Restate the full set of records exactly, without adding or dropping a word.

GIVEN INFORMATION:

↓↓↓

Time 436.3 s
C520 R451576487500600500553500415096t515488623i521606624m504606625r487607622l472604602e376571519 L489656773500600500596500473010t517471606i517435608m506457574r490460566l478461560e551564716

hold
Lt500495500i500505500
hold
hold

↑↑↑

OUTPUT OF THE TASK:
Time 436.3 s
C520 R451576487500600500553500415096t515488623i521606624m504606625r487607622l472604602e376571519 L489656773500600500596500473010t517471606i517435608m506457574r490460566l478461560e551564716

hold
Lt500495500i500505500
hold
hold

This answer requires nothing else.